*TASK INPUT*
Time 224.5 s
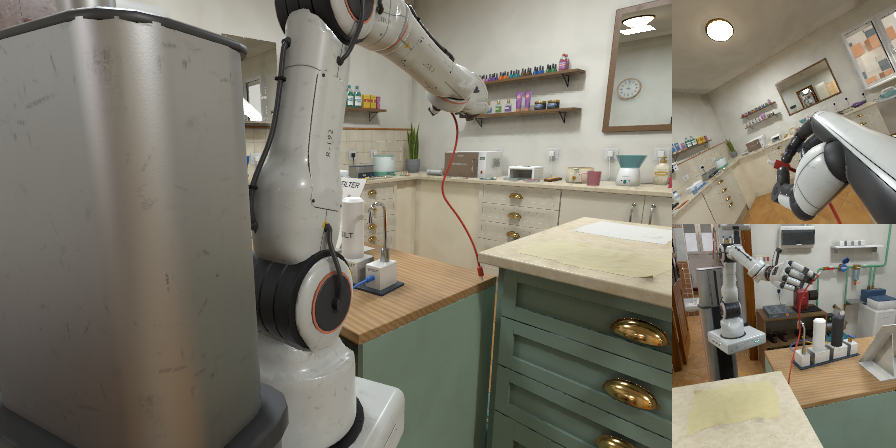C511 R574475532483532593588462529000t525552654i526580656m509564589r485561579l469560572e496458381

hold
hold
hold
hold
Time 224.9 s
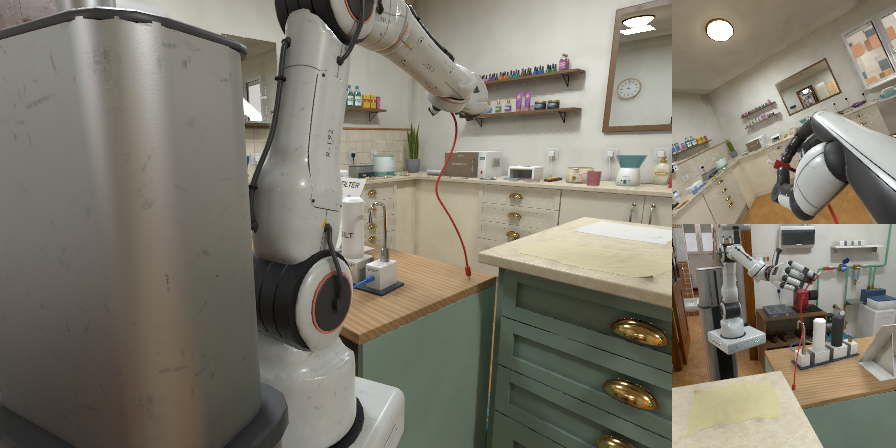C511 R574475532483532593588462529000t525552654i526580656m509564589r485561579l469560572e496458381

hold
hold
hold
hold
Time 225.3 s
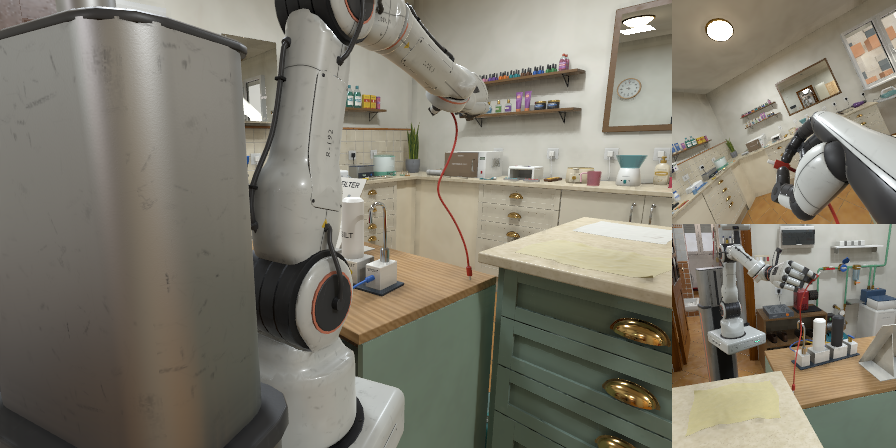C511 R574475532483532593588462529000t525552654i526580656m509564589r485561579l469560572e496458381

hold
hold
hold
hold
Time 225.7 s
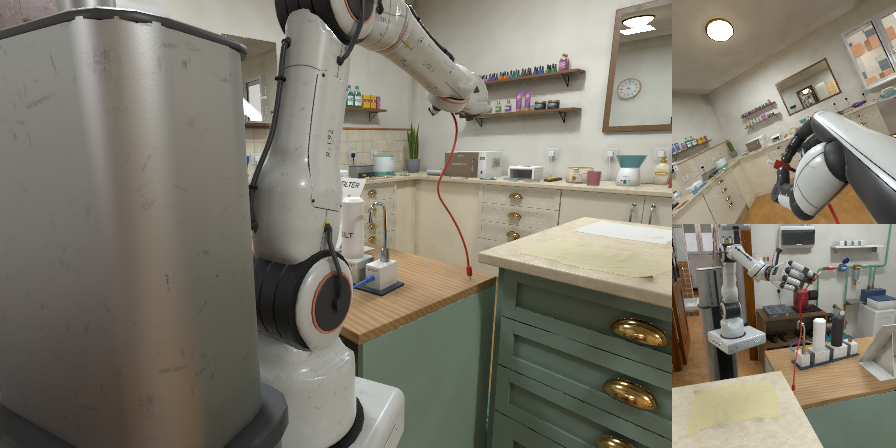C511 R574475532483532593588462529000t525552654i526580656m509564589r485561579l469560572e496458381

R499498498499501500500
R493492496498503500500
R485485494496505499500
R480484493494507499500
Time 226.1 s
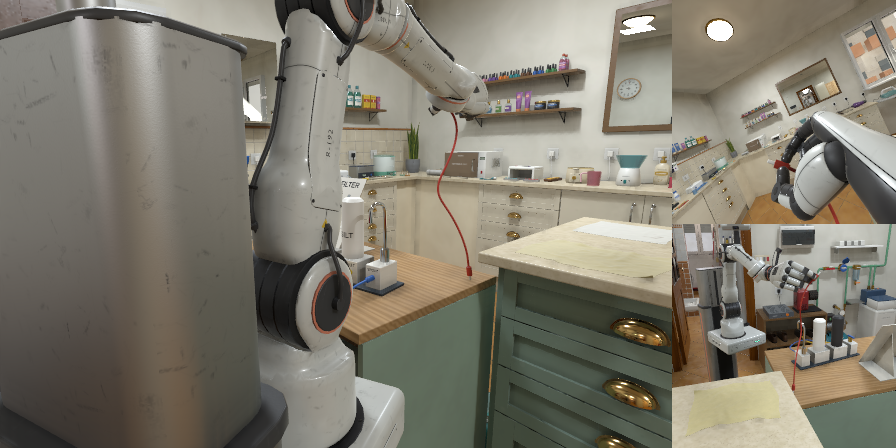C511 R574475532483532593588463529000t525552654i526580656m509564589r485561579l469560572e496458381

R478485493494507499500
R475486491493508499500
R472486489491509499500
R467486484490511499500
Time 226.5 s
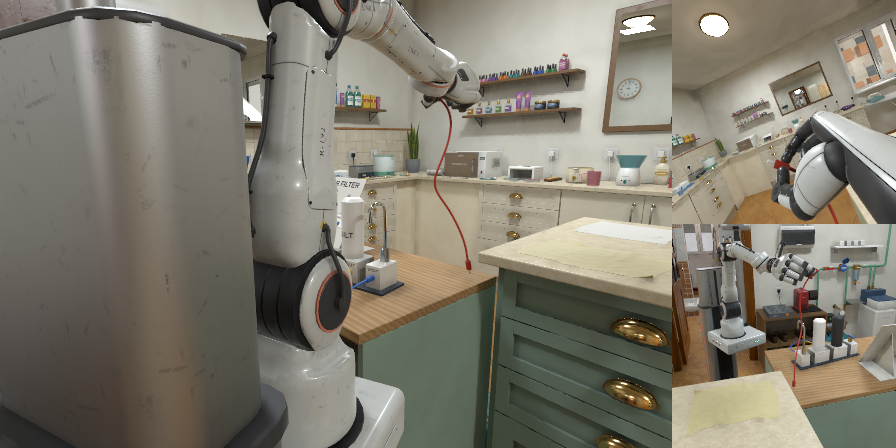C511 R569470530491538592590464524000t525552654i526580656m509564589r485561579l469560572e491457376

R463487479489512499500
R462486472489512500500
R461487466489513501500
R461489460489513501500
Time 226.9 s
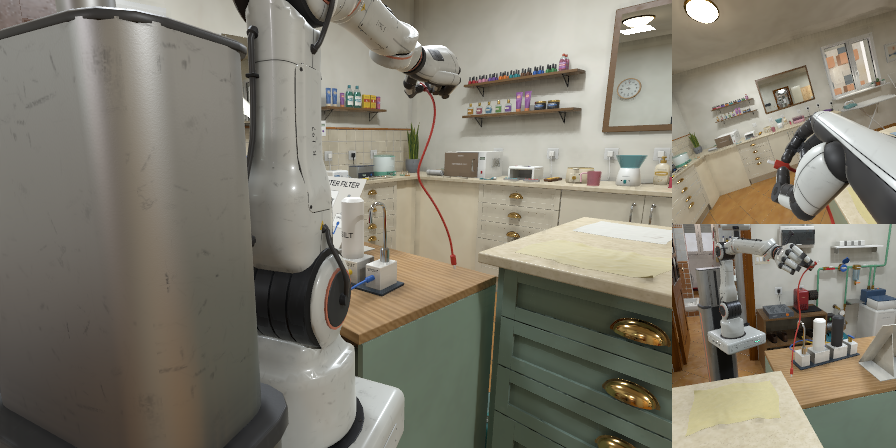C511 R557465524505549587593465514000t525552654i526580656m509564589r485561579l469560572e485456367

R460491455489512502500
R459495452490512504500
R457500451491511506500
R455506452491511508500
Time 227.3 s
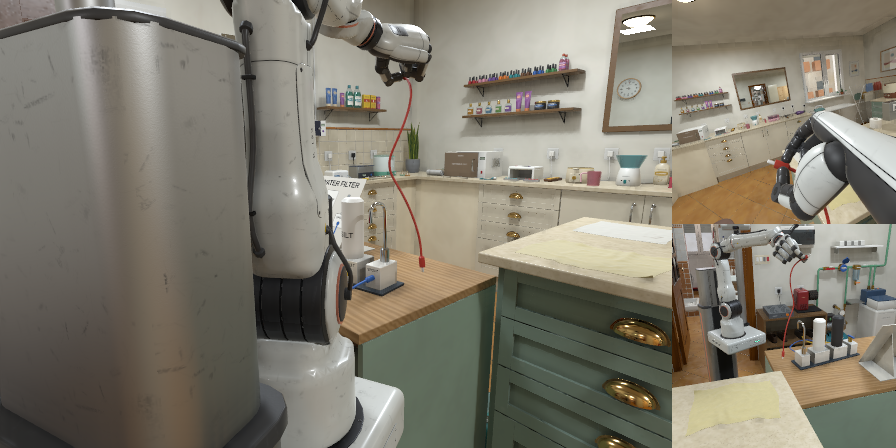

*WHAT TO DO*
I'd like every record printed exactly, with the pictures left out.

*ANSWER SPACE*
Time 224.5 s
C511 R574475532483532593588462529000t525552654i526580656m509564589r485561579l469560572e496458381

hold
hold
hold
hold
Time 224.9 s
C511 R574475532483532593588462529000t525552654i526580656m509564589r485561579l469560572e496458381

hold
hold
hold
hold
Time 225.3 s
C511 R574475532483532593588462529000t525552654i526580656m509564589r485561579l469560572e496458381

hold
hold
hold
hold
Time 225.7 s
C511 R574475532483532593588462529000t525552654i526580656m509564589r485561579l469560572e496458381

R499498498499501500500
R493492496498503500500
R485485494496505499500
R480484493494507499500
Time 226.1 s
C511 R574475532483532593588463529000t525552654i526580656m509564589r485561579l469560572e496458381

R478485493494507499500
R475486491493508499500
R472486489491509499500
R467486484490511499500
Time 226.5 s
C511 R569470530491538592590464524000t525552654i526580656m509564589r485561579l469560572e491457376

R463487479489512499500
R462486472489512500500
R461487466489513501500
R461489460489513501500
Time 226.9 s
C511 R557465524505549587593465514000t525552654i526580656m509564589r485561579l469560572e485456367

R460491455489512502500
R459495452490512504500
R457500451491511506500
R455506452491511508500
Time 227.3 s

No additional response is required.